I'm not too happy with the fact that Chrome is one of our memory-hungriest parts of all the MCP servers we have in use. The only thing that exceeds that in our whole stack is the Clickhouse shard, which comes with Langfuse. Especially if you are looking to build a "deep research" feature that may access a few hundreds of webpages in a short timeframe, having a lightweight alternative like Lightpanda can make quite the difference.
[0]: https://github.com/EratoLab/web-access-mcp
yeah I feel the same, I think even having a screenshot of part of rendered page or full page can be useful even for machines considering how heavy those HTML can be to parse and expensive for LLM context.
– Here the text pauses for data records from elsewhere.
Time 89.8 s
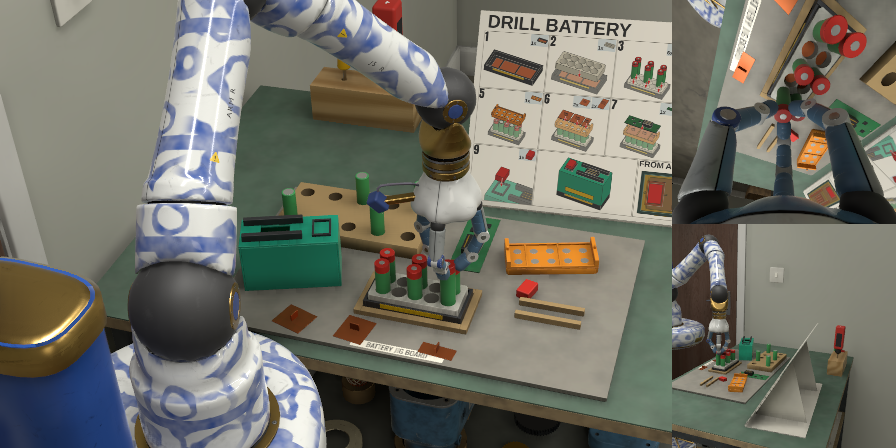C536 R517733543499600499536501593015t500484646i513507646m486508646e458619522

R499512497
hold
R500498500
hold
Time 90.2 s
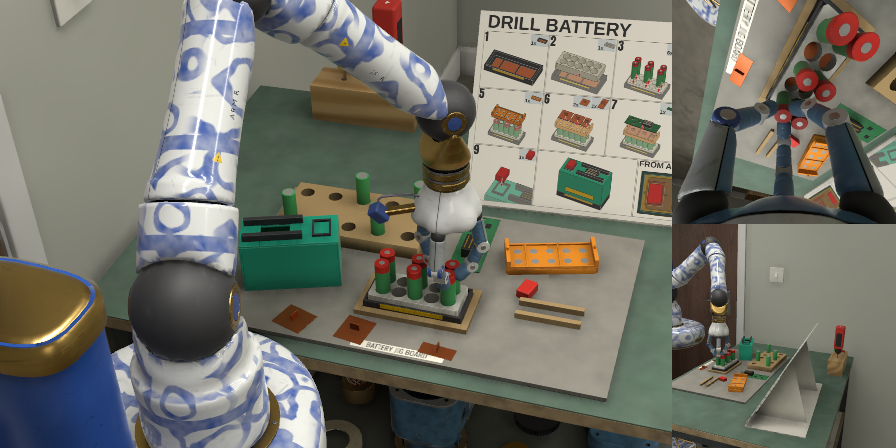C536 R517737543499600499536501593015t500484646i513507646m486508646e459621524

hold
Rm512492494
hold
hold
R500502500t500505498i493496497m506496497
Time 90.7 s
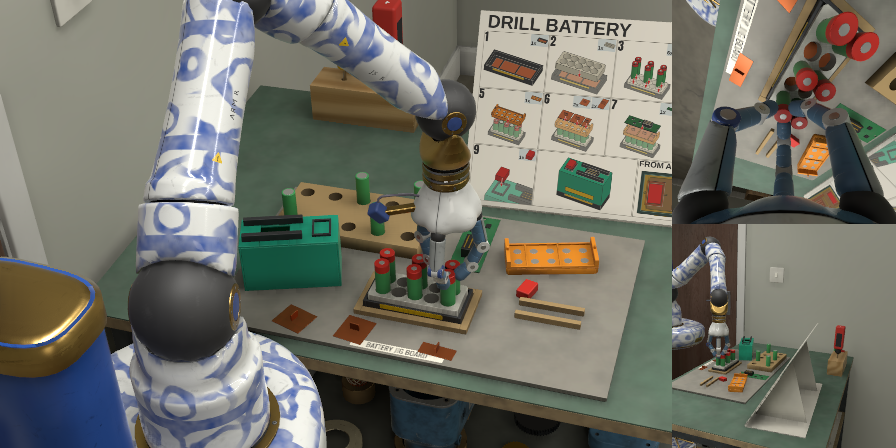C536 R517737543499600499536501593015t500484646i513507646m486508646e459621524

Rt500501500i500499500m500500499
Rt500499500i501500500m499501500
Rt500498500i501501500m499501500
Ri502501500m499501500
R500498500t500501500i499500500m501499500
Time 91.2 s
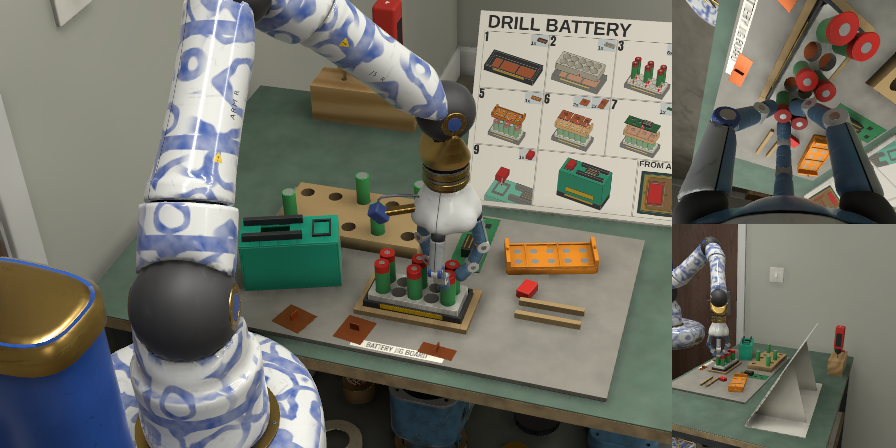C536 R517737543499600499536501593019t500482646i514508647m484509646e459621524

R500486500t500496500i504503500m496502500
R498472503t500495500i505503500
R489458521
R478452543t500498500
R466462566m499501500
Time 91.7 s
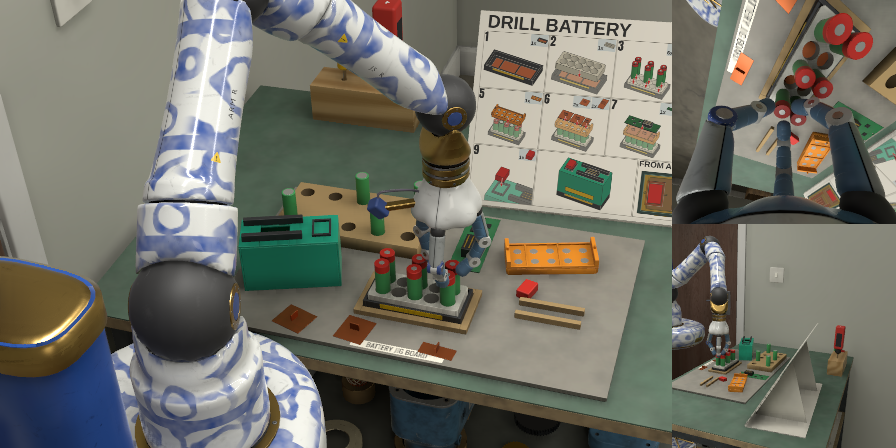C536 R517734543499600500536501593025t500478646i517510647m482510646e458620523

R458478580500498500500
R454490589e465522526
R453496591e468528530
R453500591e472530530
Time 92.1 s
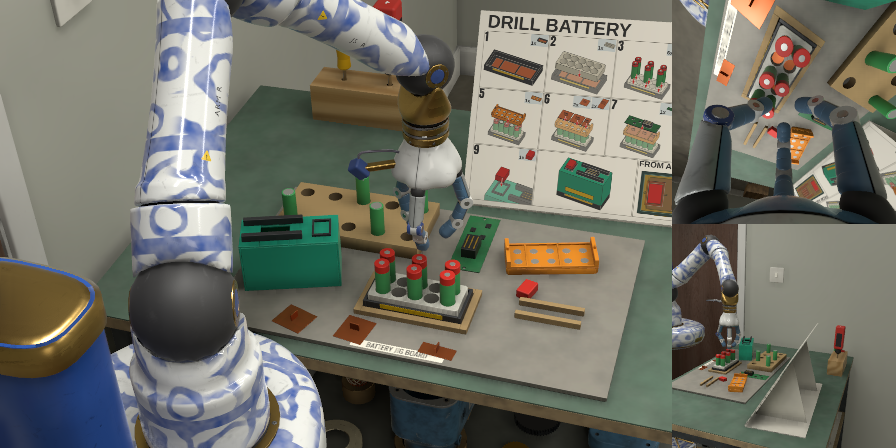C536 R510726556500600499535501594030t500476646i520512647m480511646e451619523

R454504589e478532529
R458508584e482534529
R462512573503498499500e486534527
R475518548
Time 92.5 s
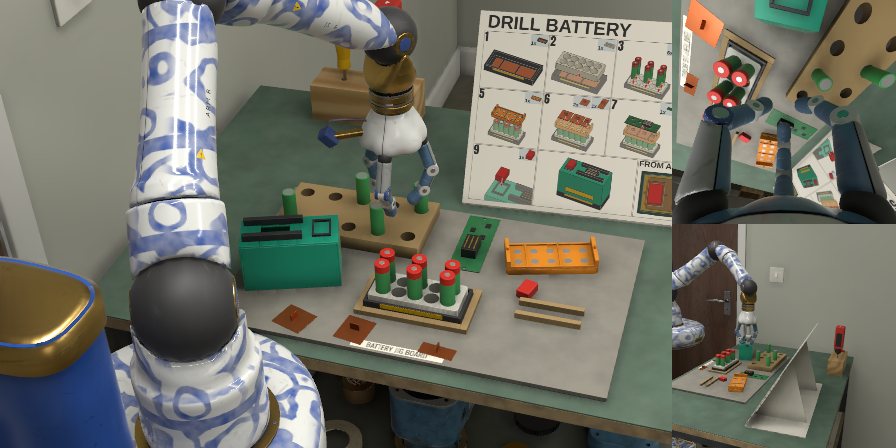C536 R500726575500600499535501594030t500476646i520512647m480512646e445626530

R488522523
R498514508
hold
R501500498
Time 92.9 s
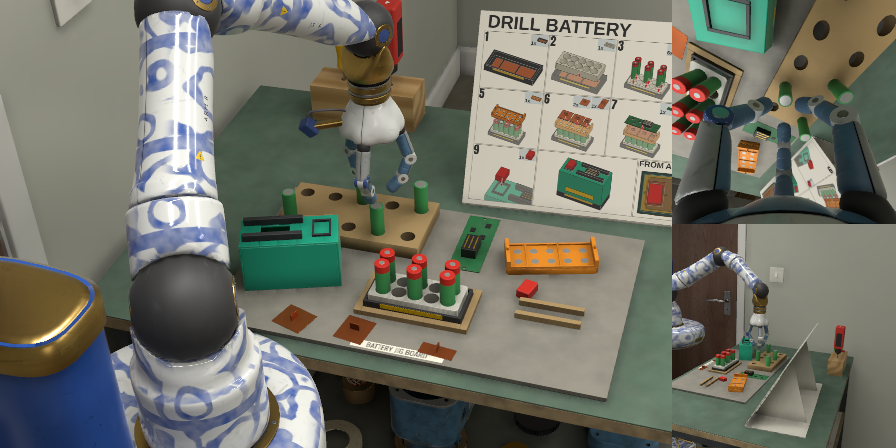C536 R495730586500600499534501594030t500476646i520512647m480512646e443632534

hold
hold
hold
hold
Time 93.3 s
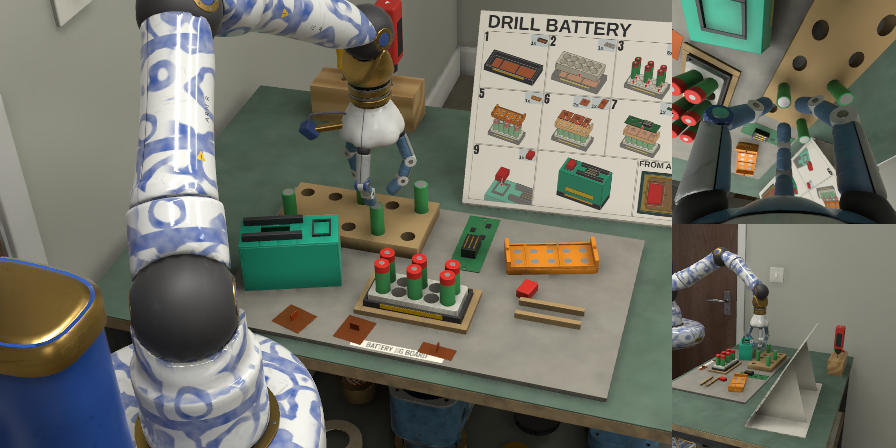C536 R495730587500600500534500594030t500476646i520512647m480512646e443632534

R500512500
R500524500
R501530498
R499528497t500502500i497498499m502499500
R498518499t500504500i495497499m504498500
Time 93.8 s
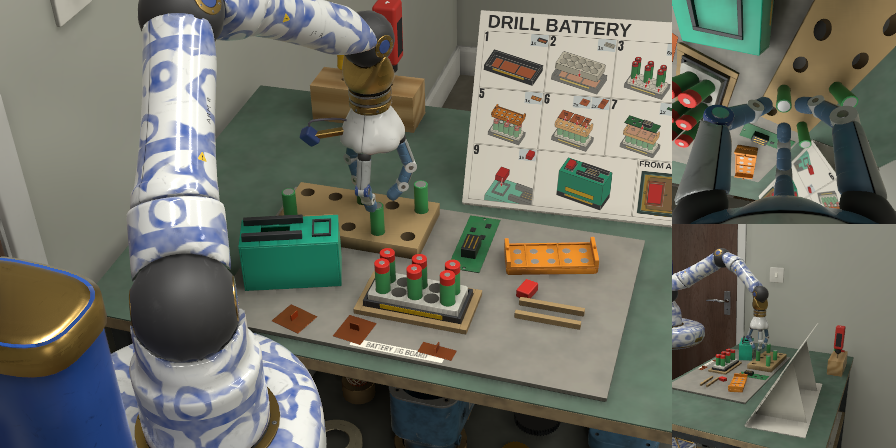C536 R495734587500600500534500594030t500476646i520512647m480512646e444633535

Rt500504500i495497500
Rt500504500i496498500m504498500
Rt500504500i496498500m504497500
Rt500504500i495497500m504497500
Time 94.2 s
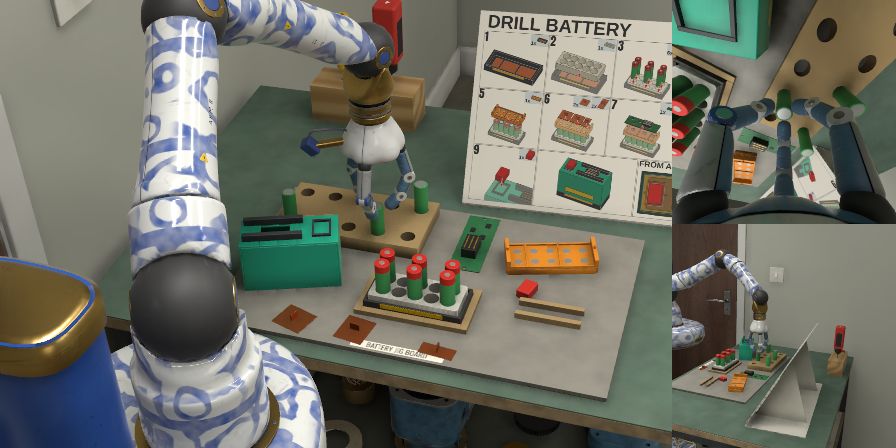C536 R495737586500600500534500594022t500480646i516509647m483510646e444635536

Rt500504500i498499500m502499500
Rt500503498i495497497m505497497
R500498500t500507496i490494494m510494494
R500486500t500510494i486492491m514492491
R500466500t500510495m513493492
Sometimes (sub)screenshot is just a better kind of compression
Yes HTML is too heavy and too expensive for LLM. We are working on a text-based format more suitable for AI.
2 replies →
> So it's effectively a net+DOM+script-only browser with no style/layout/paint.
> ---
> Definitely fun for me to watch as someone who is making a lightweight browser engine with a different set of trade-offs (net+DOM+style/layout/paint-only with no script)
Both projects (Lightpanda, DioxusLabs/blitz) sound very interesting to me. What do you think about rendering patterns that require both script+layout for rendering, e.g. virtual scrolling of large tables?
What would be a good pattern to make virtual scrolling work with Lightpanda or Blitz?
For scrolling, when using Intersection Observer, we currently assume all elements are visible. So, if you register an observer, we will dispatch an entry indicating an intersection with a ratio of 1.0.
So Blitz does technically have scripting, it's just Rust scripting rather than JavaScript scripting. So the plan for virtual scrolling would likely be to implement it in Rust.
If your aim is to render a UI (ala Electron/Flutter) then we have a React-style framework (Dioxus) that runs on top of Blitz, and allows you access to the low-level Rust API of the DOM for advanced use cases (although it's still a WIP and this API is a bit rough atm). I'm also hoping to eventually have a built-in `RecyclerView`-like widget for this (that can bypass the style/layout systems for much more efficient virtual scrolling).
Thanks! But I meant JS based virtual scrolling in web pages. E.g. dynamic data tables that only render the part of the table that fits in the viewport.